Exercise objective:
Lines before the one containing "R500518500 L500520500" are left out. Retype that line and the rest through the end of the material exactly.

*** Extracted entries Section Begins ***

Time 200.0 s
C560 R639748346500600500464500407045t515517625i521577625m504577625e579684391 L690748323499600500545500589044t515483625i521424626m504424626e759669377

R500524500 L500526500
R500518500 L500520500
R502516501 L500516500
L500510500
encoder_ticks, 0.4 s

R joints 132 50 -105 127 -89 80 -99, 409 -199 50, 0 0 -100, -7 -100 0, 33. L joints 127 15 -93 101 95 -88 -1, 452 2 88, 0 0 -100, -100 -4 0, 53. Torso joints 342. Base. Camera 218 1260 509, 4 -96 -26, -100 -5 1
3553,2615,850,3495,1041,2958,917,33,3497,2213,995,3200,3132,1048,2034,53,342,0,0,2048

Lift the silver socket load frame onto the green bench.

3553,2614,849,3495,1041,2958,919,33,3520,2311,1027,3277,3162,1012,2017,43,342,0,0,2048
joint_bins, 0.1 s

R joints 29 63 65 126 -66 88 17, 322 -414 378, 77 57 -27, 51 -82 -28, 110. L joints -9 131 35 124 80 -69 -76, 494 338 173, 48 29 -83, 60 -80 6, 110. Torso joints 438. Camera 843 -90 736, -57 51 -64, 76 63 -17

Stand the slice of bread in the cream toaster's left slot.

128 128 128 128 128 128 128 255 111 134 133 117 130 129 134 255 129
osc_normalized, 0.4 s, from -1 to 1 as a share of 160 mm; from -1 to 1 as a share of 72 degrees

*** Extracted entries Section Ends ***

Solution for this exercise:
R500518500 L500520500
R502516501 L500516500
L500510500
encoder_ticks, 0.4 s

R joints 132 50 -105 127 -89 80 -99, 409 -199 50, 0 0 -100, -7 -100 0, 33. L joints 127 15 -93 101 95 -88 -1, 452 2 88, 0 0 -100, -100 -4 0, 53. Torso joints 342. Base. Camera 218 1260 509, 4 -96 -26, -100 -5 1
3553,2615,850,3495,1041,2958,917,33,3497,2213,995,3200,3132,1048,2034,53,342,0,0,2048

Lift the silver socket load frame onto the green bench.

3553,2614,849,3495,1041,2958,919,33,3520,2311,1027,3277,3162,1012,2017,43,342,0,0,2048
joint_bins, 0.1 s

R joints 29 63 65 126 -66 88 17, 322 -414 378, 77 57 -27, 51 -82 -28, 110. L joints -9 131 35 124 80 -69 -76, 494 338 173, 48 29 -83, 60 -80 6, 110. Torso joints 438. Camera 843 -90 736, -57 51 -64, 76 63 -17

Stand the slice of bread in the cream toaster's left slot.

128 128 128 128 128 128 128 255 111 134 133 117 130 129 134 255 129
osc_normalized, 0.4 s, from -1 to 1 as a share of 160 mm; from -1 to 1 as a share of 72 degrees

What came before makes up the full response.